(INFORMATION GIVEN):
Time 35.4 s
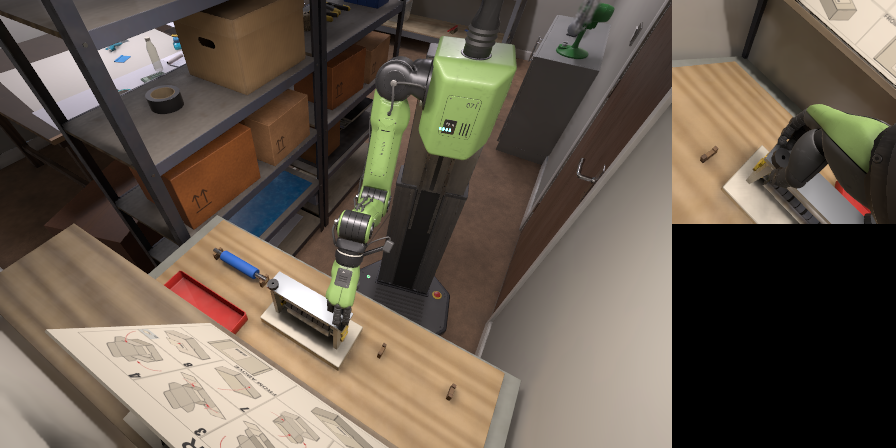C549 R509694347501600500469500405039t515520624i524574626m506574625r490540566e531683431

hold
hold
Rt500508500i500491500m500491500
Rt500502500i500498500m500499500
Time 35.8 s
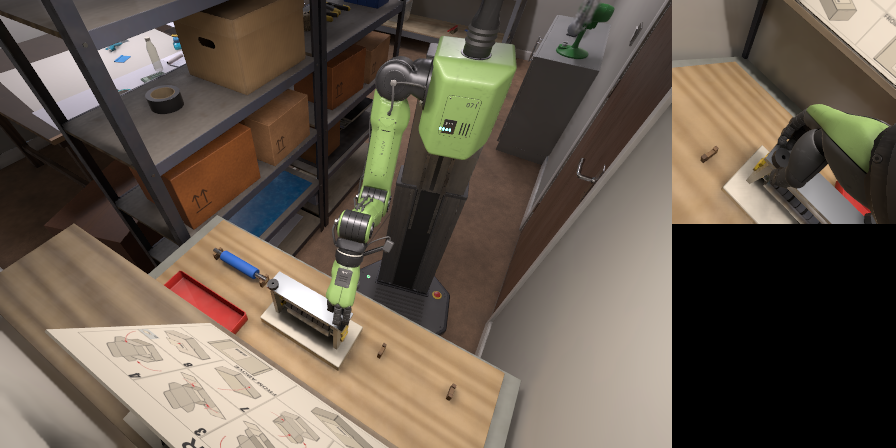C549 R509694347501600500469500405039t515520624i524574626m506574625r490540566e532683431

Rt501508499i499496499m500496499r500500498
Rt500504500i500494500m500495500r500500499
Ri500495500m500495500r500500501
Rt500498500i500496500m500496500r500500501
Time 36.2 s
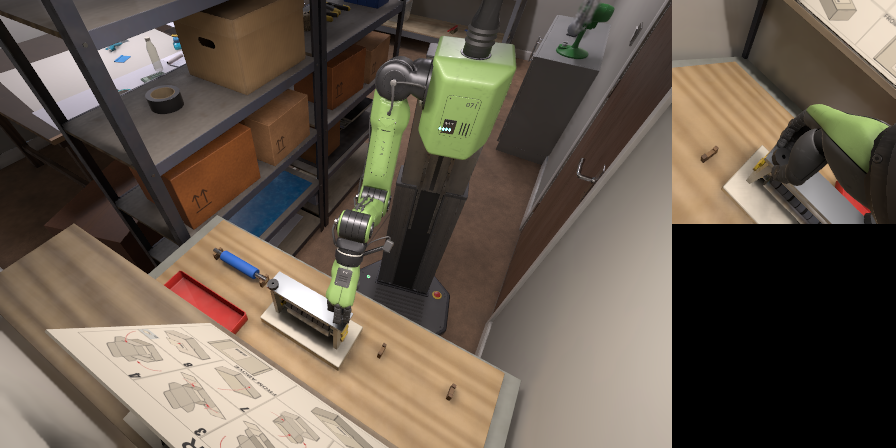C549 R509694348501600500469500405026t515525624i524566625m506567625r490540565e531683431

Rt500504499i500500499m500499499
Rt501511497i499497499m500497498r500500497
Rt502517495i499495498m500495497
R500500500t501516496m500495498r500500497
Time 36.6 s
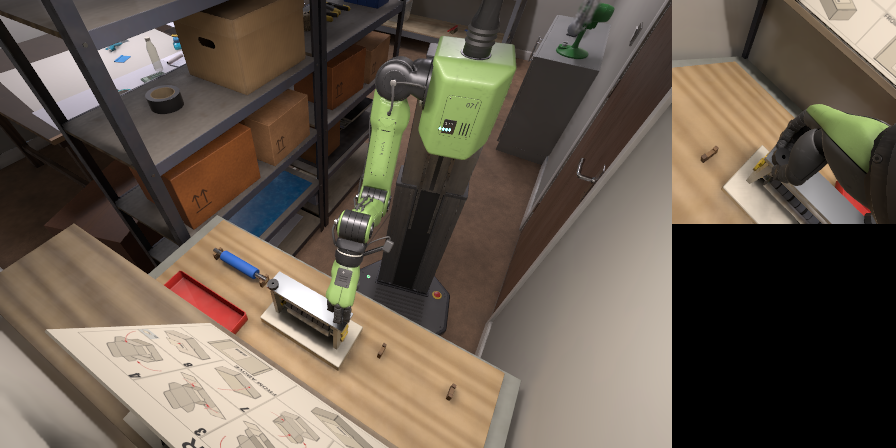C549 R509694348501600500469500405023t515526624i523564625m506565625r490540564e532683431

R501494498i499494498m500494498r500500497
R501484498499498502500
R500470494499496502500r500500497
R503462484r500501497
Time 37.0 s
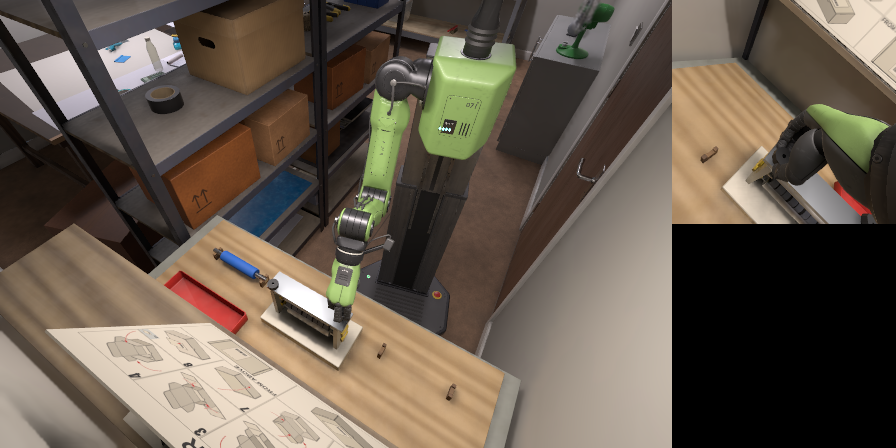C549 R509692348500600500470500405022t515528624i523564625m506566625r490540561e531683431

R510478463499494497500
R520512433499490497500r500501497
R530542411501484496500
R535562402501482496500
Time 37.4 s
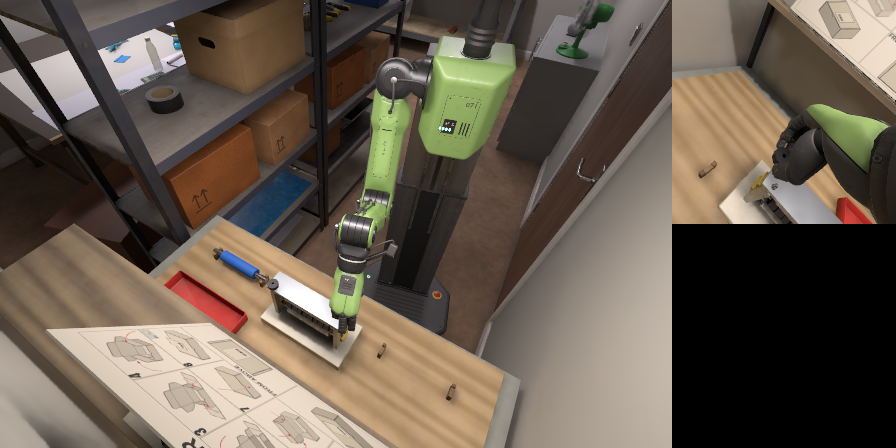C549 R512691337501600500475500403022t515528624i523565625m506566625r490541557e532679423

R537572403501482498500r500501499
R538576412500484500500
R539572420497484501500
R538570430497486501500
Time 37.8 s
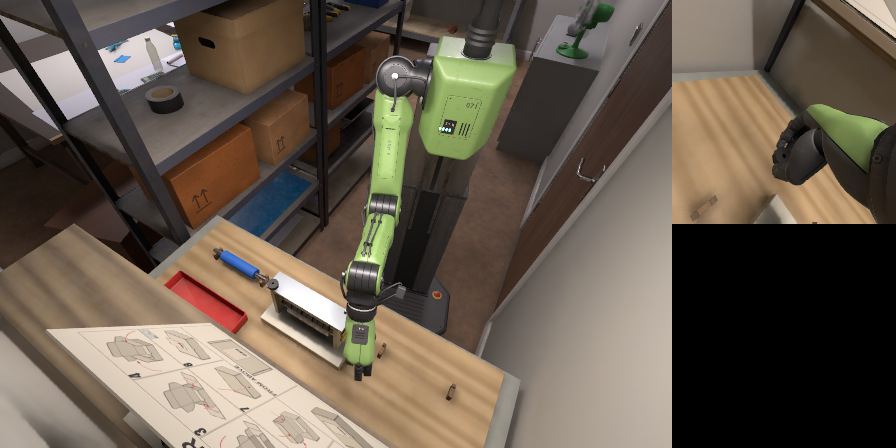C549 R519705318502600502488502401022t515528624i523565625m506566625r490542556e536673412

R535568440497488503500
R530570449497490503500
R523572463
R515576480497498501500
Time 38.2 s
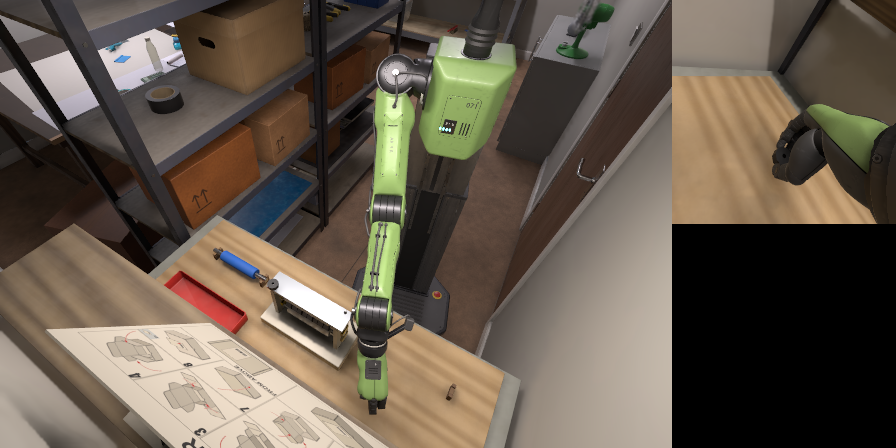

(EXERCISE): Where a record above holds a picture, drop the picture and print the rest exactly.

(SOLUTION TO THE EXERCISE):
Time 35.4 s
C549 R509694347501600500469500405039t515520624i524574626m506574625r490540566e531683431

hold
hold
Rt500508500i500491500m500491500
Rt500502500i500498500m500499500
Time 35.8 s
C549 R509694347501600500469500405039t515520624i524574626m506574625r490540566e532683431

Rt501508499i499496499m500496499r500500498
Rt500504500i500494500m500495500r500500499
Ri500495500m500495500r500500501
Rt500498500i500496500m500496500r500500501
Time 36.2 s
C549 R509694348501600500469500405026t515525624i524566625m506567625r490540565e531683431

Rt500504499i500500499m500499499
Rt501511497i499497499m500497498r500500497
Rt502517495i499495498m500495497
R500500500t501516496m500495498r500500497
Time 36.6 s
C549 R509694348501600500469500405023t515526624i523564625m506565625r490540564e532683431

R501494498i499494498m500494498r500500497
R501484498499498502500
R500470494499496502500r500500497
R503462484r500501497
Time 37.0 s
C549 R509692348500600500470500405022t515528624i523564625m506566625r490540561e531683431

R510478463499494497500
R520512433499490497500r500501497
R530542411501484496500
R535562402501482496500
Time 37.4 s
C549 R512691337501600500475500403022t515528624i523565625m506566625r490541557e532679423

R537572403501482498500r500501499
R538576412500484500500
R539572420497484501500
R538570430497486501500
Time 37.8 s
C549 R519705318502600502488502401022t515528624i523565625m506566625r490542556e536673412

R535568440497488503500
R530570449497490503500
R523572463
R515576480497498501500
Time 38.2 s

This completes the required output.